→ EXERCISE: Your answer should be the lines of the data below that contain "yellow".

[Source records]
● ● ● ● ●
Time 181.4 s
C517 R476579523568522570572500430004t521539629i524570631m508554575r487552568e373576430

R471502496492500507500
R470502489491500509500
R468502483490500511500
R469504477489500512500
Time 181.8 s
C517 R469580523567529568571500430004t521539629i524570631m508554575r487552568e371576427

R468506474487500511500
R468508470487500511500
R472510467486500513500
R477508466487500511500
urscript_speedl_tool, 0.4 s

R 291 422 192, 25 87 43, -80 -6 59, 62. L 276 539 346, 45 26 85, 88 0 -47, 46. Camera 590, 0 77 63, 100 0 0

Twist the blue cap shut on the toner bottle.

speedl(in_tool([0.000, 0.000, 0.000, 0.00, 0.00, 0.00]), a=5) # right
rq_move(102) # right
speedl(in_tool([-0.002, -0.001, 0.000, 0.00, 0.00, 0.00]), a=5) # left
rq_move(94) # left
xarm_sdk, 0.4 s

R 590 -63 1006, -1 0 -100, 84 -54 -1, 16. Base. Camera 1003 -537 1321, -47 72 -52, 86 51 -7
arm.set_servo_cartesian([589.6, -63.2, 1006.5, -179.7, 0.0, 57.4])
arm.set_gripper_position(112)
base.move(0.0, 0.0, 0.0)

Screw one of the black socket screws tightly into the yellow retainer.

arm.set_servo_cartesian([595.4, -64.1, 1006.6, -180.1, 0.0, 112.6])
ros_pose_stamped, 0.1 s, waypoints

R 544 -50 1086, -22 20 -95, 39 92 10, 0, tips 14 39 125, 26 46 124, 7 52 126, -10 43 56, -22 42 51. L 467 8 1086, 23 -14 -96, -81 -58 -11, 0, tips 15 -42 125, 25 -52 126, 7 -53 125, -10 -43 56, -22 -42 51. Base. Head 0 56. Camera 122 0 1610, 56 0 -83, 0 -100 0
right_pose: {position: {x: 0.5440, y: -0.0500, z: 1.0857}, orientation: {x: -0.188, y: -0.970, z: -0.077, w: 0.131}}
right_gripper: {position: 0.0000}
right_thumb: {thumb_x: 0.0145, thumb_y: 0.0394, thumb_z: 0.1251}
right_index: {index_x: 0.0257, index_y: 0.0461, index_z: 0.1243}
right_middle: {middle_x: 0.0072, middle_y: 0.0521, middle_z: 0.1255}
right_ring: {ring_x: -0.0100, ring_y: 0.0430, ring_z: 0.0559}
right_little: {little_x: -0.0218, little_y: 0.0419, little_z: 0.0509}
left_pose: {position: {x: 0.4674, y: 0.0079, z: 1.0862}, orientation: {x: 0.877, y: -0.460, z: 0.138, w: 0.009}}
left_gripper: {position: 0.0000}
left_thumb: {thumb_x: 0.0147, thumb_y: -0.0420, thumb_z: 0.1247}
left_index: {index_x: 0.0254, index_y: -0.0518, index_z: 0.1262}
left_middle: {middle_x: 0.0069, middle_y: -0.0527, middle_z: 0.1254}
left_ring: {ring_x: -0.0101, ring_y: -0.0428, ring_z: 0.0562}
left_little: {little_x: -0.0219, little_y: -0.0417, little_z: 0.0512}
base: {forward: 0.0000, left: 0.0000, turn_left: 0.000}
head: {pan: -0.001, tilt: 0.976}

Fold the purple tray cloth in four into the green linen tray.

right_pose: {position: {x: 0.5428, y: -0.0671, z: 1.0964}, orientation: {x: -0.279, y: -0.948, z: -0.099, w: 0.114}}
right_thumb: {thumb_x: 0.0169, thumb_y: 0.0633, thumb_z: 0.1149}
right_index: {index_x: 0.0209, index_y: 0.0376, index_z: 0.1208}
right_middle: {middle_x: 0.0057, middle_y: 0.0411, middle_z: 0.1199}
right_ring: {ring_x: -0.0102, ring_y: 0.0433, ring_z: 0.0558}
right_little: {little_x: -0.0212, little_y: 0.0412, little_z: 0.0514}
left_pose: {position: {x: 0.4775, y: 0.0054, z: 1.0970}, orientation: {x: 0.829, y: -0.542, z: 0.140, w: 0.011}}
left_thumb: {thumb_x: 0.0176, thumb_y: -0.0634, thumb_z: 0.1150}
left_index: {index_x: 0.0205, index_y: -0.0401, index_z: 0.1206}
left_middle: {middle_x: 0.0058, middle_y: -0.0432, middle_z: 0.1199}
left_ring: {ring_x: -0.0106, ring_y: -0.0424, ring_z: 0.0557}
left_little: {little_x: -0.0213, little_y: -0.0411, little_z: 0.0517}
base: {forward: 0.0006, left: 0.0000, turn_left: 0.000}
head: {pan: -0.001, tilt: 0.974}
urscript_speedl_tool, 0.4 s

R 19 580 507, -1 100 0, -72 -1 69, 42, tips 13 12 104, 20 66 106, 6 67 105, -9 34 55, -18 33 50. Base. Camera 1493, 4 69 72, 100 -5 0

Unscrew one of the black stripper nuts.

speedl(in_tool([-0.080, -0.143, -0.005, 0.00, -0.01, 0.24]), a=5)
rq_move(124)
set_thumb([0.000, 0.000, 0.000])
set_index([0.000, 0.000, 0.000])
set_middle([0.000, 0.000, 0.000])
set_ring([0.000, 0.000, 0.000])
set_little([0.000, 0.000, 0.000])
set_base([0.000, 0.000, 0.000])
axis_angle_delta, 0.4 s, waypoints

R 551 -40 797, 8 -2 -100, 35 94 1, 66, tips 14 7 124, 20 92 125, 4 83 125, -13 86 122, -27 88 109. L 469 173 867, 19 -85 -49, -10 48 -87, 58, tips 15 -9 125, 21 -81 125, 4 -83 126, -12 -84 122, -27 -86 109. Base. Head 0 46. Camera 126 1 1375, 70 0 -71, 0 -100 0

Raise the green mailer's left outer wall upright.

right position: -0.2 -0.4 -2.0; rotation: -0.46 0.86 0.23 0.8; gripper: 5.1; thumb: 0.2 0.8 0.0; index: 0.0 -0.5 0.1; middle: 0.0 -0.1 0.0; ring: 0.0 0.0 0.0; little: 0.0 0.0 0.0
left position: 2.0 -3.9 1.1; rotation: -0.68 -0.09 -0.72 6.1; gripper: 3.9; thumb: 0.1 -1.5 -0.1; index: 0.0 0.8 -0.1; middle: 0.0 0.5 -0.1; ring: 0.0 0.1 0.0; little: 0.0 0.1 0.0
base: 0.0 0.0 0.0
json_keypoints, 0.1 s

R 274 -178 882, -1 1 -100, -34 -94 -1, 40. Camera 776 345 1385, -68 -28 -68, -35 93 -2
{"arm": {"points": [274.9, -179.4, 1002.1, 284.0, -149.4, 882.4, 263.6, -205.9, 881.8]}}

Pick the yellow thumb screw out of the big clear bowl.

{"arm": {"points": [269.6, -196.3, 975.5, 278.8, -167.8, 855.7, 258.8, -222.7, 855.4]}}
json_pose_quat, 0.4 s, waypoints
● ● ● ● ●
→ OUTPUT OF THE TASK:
Screw one of the black socket screws tightly into the yellow retainer.
Pick the yellow thumb screw out of the big clear bowl.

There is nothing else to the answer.